Implementing Secure User Management
Hi, my name is Scott Brady, and welcome to the Implementing Secure User Management Module of ASP. NET Core Identity Deep Dive. In this module, we're going to take a look at how we can simplify some of the authentication logic we've been using in our demos by taking advantage of the ASP. NET Core specifics of the Identity library. We'll then look at how we can implement password reset functionality in a way that is useful and not frustrating to the user. We'll also look at how to implement email confirmation logic, and discuss why we might need this functionality from a security perspective and not just for user contact. And throughout all of this, we'll be taking a close look at how the token providers within ASP. NET Core Identity actually work, and enable all of this functionality.

Protection in the Case of a Breach: Password Hashing and Revocation
Hi, my name is Scott Brady, and welcome to Protection in the Case of a Breach: Password Hashing and Revocation. In this module, we're going to be looking at what we can do to protect passwords stored in our UserStore, including why we need to protect them, why this will save our bacon when we get hacked, and what ASP. NET Core Identity can provide us. We'll then look at how we can encourage users to choose strong passwords because our system is only as secure as the user makes it. And finally, we'll look at how we can easily protect ourselves against one of the most common attacks, which are brute-force attacks, where an attacker repeatedly guesses credentials in an attempt to break into a user's account, often with credentials from another breached system.

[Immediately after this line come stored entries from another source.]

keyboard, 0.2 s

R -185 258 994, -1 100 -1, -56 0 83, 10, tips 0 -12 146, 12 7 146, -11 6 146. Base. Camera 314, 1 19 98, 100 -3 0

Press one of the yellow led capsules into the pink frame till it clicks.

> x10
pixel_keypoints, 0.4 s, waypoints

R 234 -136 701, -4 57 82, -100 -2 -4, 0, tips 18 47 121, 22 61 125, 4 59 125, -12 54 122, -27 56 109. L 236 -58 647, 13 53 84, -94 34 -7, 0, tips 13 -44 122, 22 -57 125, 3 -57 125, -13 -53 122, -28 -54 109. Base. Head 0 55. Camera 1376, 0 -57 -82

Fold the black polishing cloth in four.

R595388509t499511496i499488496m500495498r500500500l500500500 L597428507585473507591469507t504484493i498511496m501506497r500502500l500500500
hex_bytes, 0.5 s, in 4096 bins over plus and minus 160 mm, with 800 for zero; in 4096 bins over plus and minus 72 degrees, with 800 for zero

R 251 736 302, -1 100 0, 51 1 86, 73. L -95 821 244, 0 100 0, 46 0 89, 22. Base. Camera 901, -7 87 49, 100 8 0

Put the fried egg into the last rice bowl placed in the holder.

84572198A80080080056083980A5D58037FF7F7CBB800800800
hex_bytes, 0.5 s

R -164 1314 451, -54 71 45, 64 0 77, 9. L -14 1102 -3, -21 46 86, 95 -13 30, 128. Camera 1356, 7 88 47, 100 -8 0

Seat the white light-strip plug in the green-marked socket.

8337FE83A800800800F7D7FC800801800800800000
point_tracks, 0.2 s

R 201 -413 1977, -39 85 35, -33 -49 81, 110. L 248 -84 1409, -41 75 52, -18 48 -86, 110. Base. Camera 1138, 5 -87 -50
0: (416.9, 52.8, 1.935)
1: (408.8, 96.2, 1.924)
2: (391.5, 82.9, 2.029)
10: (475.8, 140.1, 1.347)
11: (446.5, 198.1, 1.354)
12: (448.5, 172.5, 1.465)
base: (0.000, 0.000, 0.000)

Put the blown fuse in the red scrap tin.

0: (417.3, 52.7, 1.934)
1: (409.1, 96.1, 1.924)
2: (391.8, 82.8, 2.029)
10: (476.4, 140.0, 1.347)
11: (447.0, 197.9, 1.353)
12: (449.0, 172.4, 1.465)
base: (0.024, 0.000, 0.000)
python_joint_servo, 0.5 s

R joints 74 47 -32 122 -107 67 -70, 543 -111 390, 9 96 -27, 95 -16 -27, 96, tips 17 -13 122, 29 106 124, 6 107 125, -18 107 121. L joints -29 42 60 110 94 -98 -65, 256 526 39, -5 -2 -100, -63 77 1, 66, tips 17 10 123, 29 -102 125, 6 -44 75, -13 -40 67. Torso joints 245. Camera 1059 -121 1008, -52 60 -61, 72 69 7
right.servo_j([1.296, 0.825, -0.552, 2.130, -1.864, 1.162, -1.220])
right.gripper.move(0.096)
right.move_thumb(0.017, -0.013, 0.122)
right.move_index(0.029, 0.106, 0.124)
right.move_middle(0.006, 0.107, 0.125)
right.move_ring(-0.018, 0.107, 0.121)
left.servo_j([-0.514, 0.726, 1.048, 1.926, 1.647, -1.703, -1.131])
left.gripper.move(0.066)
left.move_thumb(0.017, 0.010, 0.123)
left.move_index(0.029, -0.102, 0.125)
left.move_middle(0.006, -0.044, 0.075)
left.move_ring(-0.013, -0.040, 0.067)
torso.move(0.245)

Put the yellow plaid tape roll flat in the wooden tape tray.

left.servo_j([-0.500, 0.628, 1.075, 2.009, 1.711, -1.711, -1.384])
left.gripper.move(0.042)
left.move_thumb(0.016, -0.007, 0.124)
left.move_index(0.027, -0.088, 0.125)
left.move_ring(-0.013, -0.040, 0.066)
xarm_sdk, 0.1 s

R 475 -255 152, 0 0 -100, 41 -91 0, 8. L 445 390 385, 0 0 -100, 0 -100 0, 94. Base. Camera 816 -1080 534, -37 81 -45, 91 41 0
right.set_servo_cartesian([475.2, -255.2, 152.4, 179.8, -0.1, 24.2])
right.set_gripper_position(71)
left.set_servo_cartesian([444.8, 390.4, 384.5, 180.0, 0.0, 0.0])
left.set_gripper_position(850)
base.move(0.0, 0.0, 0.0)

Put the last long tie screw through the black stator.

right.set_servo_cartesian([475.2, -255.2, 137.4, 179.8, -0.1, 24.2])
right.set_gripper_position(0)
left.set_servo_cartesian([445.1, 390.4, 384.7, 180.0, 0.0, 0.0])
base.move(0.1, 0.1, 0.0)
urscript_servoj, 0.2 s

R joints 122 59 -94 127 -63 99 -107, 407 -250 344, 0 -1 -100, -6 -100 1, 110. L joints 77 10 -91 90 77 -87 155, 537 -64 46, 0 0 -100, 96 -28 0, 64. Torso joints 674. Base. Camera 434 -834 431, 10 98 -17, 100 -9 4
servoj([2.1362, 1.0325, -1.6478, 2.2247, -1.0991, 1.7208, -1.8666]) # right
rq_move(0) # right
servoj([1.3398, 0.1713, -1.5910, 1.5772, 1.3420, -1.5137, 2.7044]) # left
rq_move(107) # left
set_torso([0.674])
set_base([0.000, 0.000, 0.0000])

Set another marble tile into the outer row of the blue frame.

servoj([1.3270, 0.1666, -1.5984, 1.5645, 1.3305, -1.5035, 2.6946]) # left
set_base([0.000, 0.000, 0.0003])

Taking Security Further with True Multi-factor Authentication
Hi, my name is Scott Brady, and welcome to the Taking Security Further with True Multi-Factor Authentication module of ASP. NET Core identity Deep Dive. In this module, we'll be focusing on taking authentication a step further. First we'll look at multi-step verification where we challenge the for multiple credentials of the same type with the view that two credentials are better than one. Then we'll take a look at how to do this properly with multi-factor authentication where we challenge for multiple verifiable pieces of information that go beyond just something the user knows.

Dealing with External Accounts
Hi, my name is Scott Brady, and welcome to the Dealing with External Accounts module of ASP. NET Core Identity Deep Dive. In this module, we'll be focusing solely on how to handle external identity providers and identity data using ASP. NET Core Identity, including user flows for linking and provisioning local accounts based on that external identity.